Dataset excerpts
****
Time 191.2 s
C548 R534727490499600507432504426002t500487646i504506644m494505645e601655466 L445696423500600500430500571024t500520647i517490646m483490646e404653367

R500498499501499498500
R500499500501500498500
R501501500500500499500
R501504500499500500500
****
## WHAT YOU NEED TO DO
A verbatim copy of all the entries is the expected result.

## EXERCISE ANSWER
Time 191.2 s
C548 R534727490499600507432504426002t500487646i504506644m494505645e601655466 L445696423500600500430500571024t500520647i517490646m483490646e404653367

R500498499501499498500
R500499500501500498500
R501501500500500499500
R501504500499500500500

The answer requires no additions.